Associate Director, IT Business Partner – GxP Systems

The Role: 

Nuvalent is seeking a seasoned Associate Director, IT Business Partner – GxP Systems.    This individual is familiar with leading a skilled IT team in implementing GxP IT solutions across the Clinical, Quality and Regulatory pharmaceutical space.  In this hands-on role, you will work closely with the Quality, Regulatory, and Clinical teams to help identify, design, and support critical business applications at Nuvalent.  This position reports to the Vice President of Information Technology.

Responsibilities:

• Lead and manage the support of key IT applications for the GXP organization.
• Lead project lifecycle activities such as planning, requirement gathering, design, build, validation, implementation and post-implementation support of GxP applications.
• Act as the IT liaison between internal business partners and outside vendors.
• Ensure all GxP systems maintain compliance with 21 CFR Part 11 regulations by managing product release and update cycles.
• Works with Clinical, Quality, Regulatory, and IT teams to maintain GxP system and CSV SOPs.
• Responsible for all change control activities of the GxP platforms.
• Lead business stakeholders through the Business Analysis life cycle and Computer System Validation
• Identify and promote new platform features and drive adoption.
• Provide technical expertise on integration technologies such as APIs, Web Services and ETL to simplify our system landscape and enhance user experience.
• Ensure all service SLAs are met by developing strong partnerships with service providers.

Competencies Include: 

• Excellent problem solving, communication, and organization skills are required.
• Flexibility with changing priorities, ability to work well under pressure, and take on unfamiliar tasks is required.
• Ability to saliently communicate with end users is required.
• Ability to strategically plan, organize, and manage multiple projects simultaneously is required. 
• Strong work ethic with an ability to meet deadlines is required. 
• Some off-hours or evening work may be required.   

Qualifications:

• Bachelor or advanced degree in information technology/business solutions or equivalent work experience is required.
• Minimum of 10 years of pharmaceutical/biotech industry experience leading technology driven transformations.
• A minimum of three (3) years hands-on technical Veeva experience required.
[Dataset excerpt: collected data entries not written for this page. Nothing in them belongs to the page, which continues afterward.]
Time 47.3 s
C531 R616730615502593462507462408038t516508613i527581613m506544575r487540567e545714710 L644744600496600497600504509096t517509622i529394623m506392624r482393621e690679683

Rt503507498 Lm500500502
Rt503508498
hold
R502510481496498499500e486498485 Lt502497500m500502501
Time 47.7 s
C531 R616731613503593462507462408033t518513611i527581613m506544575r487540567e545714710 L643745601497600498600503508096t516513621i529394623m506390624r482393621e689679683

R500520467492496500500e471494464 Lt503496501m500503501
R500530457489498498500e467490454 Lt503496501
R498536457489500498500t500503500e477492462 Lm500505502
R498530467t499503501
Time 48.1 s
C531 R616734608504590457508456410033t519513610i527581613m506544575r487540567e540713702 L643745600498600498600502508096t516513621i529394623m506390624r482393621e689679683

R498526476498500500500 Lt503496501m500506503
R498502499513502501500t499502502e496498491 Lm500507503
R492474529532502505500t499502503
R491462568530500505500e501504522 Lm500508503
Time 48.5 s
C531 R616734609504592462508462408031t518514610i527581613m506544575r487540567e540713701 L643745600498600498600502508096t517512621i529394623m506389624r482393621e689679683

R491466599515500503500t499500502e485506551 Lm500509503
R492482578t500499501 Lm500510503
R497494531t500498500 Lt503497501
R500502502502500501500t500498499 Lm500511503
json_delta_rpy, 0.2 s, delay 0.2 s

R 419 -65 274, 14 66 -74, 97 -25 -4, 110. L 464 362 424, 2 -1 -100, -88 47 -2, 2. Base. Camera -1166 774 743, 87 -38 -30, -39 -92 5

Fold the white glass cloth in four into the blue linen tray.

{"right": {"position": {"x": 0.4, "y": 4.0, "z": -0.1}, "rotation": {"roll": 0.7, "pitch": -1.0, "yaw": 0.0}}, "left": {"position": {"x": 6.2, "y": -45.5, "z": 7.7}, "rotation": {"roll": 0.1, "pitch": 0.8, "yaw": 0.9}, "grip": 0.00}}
Ideal candidates will have implemented various modules within Veeva and have experience with Vault QMS, Vault QualityDocs, Vault Training, and RIM Suite.
• Experience in development of Interfaces/Integration between Veeva platform and other systems.
• Experience with SDLC change control processes in a GxP environment.
• Experience with the implementation and management of cloud/SaaS systems in GxP environments.
• Prior experience in pharmaceutical/biotechnology industry and an understanding of clinical development and regulations (Good Clinical Practice, 21 CFR Part 11).
  • Skilled in business process mapping. Certification in Business Analysis (ex. PMI-PBA) desirable.
  • Experience in Project Management.
  • Demonstrated verbal and written communication skills.
  • Demonstrated analytical, problem-solving, and conceptual skills.
  • Strong teamwork and interpersonal skills.
  • Able to work effectively in a WFH environment using self-management principles.